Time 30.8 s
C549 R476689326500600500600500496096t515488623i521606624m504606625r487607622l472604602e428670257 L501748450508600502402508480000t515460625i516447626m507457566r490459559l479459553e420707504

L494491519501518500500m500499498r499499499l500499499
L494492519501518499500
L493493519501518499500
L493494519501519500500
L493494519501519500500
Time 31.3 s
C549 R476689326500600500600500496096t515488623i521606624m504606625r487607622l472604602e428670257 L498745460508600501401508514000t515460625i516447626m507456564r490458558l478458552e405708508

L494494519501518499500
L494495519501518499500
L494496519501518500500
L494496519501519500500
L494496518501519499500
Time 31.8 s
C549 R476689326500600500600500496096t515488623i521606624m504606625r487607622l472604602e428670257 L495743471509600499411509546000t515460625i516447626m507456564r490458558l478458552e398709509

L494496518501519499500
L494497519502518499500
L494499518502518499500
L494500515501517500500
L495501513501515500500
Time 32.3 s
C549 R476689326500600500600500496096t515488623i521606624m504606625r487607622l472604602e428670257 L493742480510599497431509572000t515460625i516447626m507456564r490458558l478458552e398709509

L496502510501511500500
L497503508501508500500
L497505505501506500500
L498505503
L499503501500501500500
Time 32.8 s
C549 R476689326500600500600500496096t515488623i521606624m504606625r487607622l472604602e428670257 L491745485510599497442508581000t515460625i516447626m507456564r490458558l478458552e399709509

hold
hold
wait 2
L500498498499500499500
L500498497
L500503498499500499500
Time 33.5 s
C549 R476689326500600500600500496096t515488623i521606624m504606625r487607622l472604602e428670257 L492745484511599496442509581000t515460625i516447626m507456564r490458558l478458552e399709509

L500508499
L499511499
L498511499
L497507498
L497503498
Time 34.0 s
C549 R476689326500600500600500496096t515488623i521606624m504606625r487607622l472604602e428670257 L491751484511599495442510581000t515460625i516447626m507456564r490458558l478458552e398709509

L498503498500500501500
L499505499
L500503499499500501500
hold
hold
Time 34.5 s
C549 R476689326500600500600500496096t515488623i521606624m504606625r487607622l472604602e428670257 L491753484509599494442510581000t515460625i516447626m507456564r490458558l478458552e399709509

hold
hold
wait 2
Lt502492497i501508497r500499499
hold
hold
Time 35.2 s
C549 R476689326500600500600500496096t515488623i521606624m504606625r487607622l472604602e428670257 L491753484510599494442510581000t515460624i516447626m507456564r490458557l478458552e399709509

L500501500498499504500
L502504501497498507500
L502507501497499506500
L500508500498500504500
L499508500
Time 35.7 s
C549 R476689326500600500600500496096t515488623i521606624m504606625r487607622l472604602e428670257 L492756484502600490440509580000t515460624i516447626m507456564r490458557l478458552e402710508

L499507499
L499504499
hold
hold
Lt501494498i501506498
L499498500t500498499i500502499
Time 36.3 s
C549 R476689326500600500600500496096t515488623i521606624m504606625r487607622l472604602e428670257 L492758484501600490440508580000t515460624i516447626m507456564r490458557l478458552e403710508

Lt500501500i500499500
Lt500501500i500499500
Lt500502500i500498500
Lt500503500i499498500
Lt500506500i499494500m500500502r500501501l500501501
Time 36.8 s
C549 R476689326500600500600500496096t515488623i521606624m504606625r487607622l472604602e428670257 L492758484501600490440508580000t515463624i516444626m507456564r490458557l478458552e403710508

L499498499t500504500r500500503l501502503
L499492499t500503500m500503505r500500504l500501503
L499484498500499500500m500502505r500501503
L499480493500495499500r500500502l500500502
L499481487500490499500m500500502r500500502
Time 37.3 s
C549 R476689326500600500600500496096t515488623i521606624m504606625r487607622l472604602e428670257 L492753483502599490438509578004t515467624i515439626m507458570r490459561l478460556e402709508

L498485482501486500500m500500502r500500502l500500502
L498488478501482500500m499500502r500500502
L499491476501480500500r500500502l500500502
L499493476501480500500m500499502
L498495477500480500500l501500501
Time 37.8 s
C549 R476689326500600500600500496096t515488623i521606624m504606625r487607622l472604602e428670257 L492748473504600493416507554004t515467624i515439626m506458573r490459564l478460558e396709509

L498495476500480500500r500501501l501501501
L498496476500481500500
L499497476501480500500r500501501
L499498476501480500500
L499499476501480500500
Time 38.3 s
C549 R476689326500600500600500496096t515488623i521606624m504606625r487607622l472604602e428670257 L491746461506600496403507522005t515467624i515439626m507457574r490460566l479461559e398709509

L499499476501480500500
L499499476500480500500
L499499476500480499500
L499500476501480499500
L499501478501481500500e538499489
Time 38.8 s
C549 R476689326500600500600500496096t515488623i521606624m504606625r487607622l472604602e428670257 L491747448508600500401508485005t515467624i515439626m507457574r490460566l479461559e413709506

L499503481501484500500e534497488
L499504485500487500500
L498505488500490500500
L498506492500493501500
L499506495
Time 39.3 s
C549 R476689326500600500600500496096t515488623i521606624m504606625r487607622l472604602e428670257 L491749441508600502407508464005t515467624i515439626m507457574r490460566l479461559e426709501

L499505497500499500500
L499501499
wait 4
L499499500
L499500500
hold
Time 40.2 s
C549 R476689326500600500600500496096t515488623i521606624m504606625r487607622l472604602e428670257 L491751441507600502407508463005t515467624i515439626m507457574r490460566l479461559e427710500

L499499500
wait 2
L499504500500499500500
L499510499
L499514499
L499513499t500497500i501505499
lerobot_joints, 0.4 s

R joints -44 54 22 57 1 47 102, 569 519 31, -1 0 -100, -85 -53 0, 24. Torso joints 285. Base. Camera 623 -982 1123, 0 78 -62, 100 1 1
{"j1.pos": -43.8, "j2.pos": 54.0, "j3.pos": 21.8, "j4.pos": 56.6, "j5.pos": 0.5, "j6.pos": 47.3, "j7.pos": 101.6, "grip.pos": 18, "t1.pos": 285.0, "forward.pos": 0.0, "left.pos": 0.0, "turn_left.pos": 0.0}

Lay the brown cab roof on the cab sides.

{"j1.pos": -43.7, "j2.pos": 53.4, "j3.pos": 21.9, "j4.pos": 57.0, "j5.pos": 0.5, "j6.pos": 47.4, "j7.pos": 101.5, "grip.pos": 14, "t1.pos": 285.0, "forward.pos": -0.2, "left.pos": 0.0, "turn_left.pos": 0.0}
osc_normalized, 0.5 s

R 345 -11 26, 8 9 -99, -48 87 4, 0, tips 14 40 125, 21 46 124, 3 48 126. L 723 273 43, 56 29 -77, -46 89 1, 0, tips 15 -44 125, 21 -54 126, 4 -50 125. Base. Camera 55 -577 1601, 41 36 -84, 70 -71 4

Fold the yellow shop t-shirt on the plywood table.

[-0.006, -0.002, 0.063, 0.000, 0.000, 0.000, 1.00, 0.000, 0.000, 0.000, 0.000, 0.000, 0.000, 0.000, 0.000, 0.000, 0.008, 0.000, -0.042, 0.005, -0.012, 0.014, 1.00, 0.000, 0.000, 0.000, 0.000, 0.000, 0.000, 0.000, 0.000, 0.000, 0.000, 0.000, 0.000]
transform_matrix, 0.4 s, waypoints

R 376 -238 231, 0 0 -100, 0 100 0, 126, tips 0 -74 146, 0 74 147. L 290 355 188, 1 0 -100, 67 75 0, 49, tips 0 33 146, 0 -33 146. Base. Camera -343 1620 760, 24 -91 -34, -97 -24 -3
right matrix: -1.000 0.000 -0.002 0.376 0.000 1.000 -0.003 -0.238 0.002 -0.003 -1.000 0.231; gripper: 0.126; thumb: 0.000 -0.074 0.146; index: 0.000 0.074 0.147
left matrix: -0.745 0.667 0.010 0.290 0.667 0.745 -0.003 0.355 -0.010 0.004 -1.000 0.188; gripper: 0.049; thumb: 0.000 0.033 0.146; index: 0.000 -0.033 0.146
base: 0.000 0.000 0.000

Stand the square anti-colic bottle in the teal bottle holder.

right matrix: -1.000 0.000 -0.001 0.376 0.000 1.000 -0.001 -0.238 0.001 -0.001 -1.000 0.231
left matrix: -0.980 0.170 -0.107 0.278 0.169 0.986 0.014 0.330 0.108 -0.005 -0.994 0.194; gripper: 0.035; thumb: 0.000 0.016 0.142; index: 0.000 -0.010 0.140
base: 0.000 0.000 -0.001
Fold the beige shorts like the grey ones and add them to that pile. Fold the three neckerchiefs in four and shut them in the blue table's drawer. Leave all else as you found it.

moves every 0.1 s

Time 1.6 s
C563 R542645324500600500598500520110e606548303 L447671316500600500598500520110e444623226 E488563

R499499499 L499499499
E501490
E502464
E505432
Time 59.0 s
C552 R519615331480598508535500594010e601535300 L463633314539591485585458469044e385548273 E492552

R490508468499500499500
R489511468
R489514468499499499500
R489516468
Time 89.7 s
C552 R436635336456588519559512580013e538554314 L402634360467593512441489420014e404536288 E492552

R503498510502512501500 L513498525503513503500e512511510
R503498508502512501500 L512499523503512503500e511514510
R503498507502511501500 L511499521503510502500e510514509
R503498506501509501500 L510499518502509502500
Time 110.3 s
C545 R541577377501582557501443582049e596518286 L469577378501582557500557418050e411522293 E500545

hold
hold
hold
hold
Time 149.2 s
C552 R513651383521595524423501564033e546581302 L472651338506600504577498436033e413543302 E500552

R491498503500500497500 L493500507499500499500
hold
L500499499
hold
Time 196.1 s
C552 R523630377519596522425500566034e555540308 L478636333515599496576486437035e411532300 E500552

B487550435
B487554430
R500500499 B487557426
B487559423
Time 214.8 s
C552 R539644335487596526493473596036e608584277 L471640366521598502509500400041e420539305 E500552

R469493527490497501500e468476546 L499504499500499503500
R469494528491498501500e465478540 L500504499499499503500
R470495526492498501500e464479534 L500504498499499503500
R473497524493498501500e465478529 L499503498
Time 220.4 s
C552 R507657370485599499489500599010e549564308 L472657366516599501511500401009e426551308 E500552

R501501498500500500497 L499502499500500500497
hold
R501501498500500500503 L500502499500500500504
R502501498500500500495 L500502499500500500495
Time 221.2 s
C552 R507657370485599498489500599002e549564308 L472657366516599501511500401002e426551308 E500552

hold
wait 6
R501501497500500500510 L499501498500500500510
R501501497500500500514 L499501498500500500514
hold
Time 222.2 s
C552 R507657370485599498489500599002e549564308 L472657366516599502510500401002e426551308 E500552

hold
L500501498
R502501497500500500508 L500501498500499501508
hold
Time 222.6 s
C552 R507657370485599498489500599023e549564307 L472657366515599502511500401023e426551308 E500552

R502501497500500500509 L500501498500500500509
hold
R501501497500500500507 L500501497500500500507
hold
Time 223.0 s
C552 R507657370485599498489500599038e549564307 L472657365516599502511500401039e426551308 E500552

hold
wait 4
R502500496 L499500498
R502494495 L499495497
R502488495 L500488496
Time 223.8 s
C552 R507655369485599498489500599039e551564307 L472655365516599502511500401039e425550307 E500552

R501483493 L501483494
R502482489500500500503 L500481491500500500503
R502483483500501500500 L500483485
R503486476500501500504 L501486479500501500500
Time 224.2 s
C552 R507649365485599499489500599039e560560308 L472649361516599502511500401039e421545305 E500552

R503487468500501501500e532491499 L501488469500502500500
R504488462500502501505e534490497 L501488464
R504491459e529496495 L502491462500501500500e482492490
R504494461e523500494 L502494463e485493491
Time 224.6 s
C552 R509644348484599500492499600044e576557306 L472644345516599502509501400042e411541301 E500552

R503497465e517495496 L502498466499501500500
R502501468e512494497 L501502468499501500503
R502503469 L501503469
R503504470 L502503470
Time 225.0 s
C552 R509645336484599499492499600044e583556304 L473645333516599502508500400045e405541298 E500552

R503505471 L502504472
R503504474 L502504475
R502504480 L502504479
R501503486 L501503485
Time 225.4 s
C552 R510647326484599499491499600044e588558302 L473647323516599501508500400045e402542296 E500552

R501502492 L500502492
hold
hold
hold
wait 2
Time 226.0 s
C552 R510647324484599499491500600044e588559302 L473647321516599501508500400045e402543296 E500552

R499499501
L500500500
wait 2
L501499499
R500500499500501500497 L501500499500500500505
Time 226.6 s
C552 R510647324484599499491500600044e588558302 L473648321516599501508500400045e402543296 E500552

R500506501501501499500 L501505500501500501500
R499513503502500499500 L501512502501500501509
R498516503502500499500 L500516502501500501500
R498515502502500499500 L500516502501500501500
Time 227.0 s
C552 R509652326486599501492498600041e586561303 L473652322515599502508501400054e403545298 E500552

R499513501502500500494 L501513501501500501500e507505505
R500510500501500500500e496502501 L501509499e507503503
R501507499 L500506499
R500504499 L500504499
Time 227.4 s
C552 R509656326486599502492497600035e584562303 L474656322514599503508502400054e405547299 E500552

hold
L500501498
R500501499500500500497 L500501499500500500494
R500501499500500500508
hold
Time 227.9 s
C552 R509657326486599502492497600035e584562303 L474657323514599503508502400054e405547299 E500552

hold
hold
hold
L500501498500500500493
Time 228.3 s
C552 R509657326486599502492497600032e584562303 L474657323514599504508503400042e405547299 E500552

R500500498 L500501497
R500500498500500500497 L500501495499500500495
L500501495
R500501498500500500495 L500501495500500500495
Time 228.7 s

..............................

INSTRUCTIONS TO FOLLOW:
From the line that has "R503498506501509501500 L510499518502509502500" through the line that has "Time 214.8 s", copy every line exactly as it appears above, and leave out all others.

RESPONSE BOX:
R503498506501509501500 L510499518502509502500
Time 110.3 s
C545 R541577377501582557501443582049e596518286 L469577378501582557500557418050e411522293 E500545

hold
hold
hold
hold
Time 149.2 s
C552 R513651383521595524423501564033e546581302 L472651338506600504577498436033e413543302 E500552

R491498503500500497500 L493500507499500499500
hold
L500499499
hold
Time 196.1 s
C552 R523630377519596522425500566034e555540308 L478636333515599496576486437035e411532300 E500552

B487550435
B487554430
R500500499 B487557426
B487559423
Time 214.8 s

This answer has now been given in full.